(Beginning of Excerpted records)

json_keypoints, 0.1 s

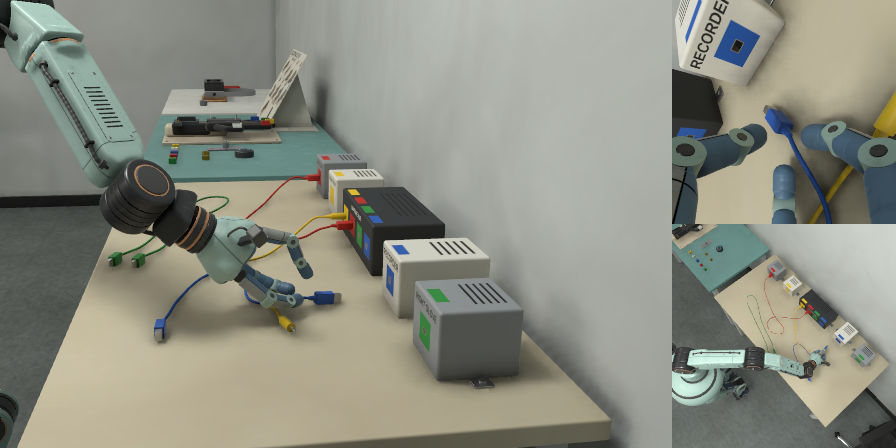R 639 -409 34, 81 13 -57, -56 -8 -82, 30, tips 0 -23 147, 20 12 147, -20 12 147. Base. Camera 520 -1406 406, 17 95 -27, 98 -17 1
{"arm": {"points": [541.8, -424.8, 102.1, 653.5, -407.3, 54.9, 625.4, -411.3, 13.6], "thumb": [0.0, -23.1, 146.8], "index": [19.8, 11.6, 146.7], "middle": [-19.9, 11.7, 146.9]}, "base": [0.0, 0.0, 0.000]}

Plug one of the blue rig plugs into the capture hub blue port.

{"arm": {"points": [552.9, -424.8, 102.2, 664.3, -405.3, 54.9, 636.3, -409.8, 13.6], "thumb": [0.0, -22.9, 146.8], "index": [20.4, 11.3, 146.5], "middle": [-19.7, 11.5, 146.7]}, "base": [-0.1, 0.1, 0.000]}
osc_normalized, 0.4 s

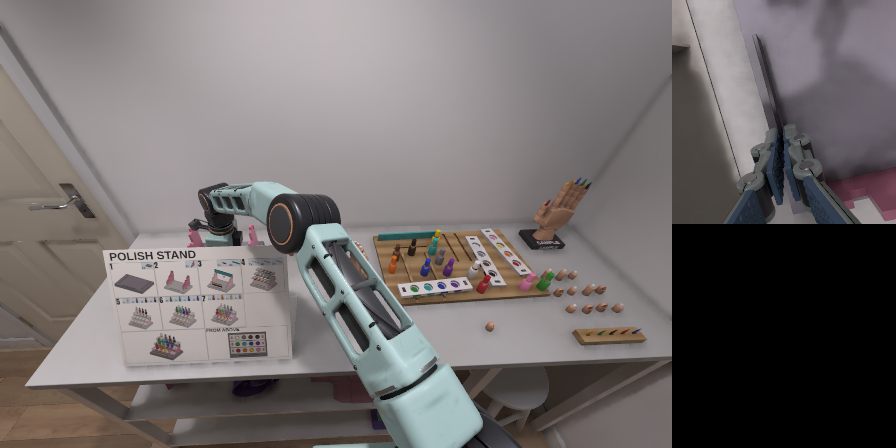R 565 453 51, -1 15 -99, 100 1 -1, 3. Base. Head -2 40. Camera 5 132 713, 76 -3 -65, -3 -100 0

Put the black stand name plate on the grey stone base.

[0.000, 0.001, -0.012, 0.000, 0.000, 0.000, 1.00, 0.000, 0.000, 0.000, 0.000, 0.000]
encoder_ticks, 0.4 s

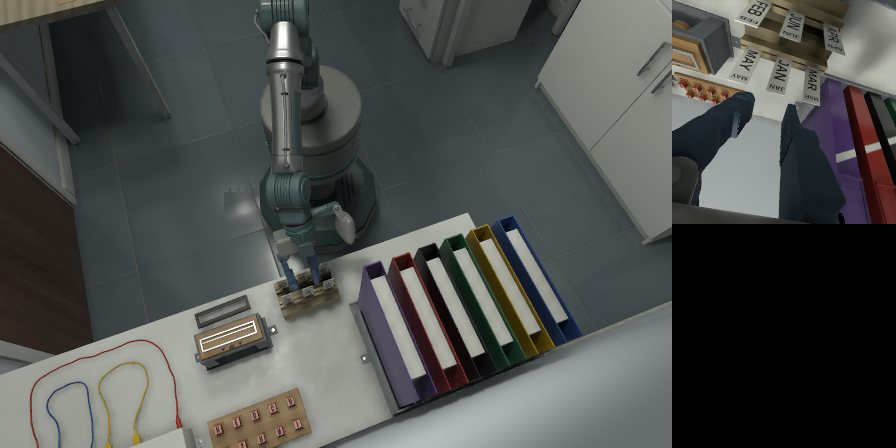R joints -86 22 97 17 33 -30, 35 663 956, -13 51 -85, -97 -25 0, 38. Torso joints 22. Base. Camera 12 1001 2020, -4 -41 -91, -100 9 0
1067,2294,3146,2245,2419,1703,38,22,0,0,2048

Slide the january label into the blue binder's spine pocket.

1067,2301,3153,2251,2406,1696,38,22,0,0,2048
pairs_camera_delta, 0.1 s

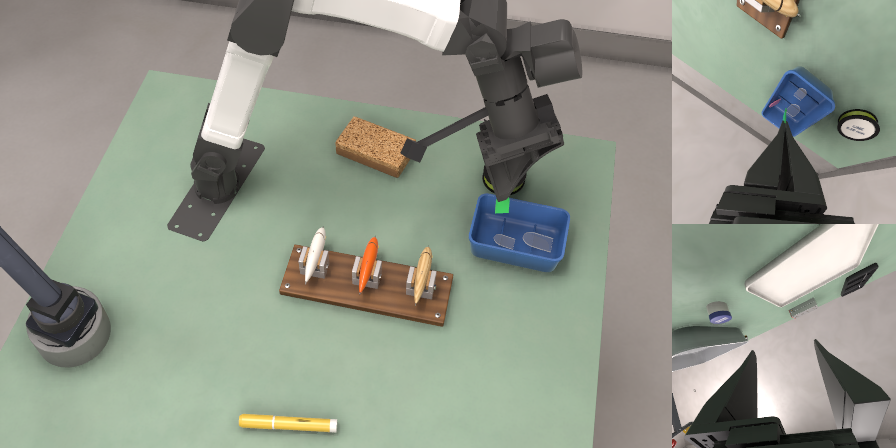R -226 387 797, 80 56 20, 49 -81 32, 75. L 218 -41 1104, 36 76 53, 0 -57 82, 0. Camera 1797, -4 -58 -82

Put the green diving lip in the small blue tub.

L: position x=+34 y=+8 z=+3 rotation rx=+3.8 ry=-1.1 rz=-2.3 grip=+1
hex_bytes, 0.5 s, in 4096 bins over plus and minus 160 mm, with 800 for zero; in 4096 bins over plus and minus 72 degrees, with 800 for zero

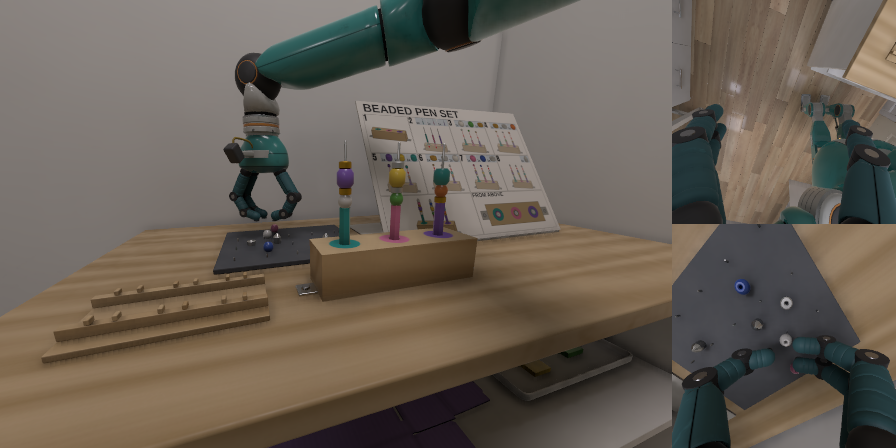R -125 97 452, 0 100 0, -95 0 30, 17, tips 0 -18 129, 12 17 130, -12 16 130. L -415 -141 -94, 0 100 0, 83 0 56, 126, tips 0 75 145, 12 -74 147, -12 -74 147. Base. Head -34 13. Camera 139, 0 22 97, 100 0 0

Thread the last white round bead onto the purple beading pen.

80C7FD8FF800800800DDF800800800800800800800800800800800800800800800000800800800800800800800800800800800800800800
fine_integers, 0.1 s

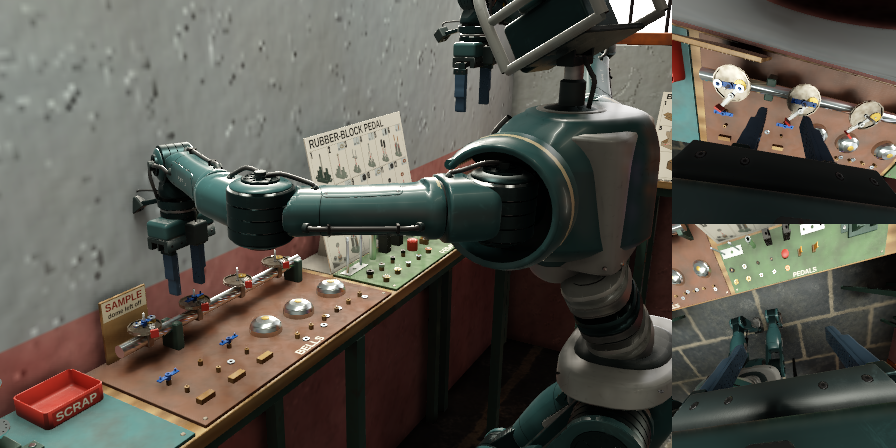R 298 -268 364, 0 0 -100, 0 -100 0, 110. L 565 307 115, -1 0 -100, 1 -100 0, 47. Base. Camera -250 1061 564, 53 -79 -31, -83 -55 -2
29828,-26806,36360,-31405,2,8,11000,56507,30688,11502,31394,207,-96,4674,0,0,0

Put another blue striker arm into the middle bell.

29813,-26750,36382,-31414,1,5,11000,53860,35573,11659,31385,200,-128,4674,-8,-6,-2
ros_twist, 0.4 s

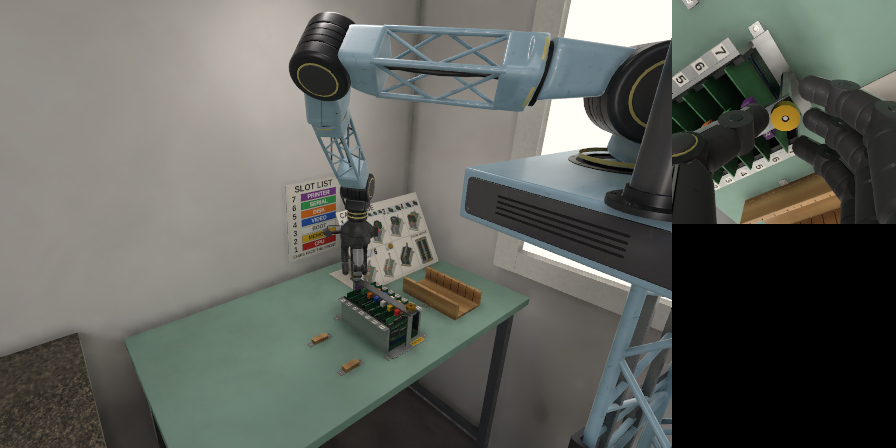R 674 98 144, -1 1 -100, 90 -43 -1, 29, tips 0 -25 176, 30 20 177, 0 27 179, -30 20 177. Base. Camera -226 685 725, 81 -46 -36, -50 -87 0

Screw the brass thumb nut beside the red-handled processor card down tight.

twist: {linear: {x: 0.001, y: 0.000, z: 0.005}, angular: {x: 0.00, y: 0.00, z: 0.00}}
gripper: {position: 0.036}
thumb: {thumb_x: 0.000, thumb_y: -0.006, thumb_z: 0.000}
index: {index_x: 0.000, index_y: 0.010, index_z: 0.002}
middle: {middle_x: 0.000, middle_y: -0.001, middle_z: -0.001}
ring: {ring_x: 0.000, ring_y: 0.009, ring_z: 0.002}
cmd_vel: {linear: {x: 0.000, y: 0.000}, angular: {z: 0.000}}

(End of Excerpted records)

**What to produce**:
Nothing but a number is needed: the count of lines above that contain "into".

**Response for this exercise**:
3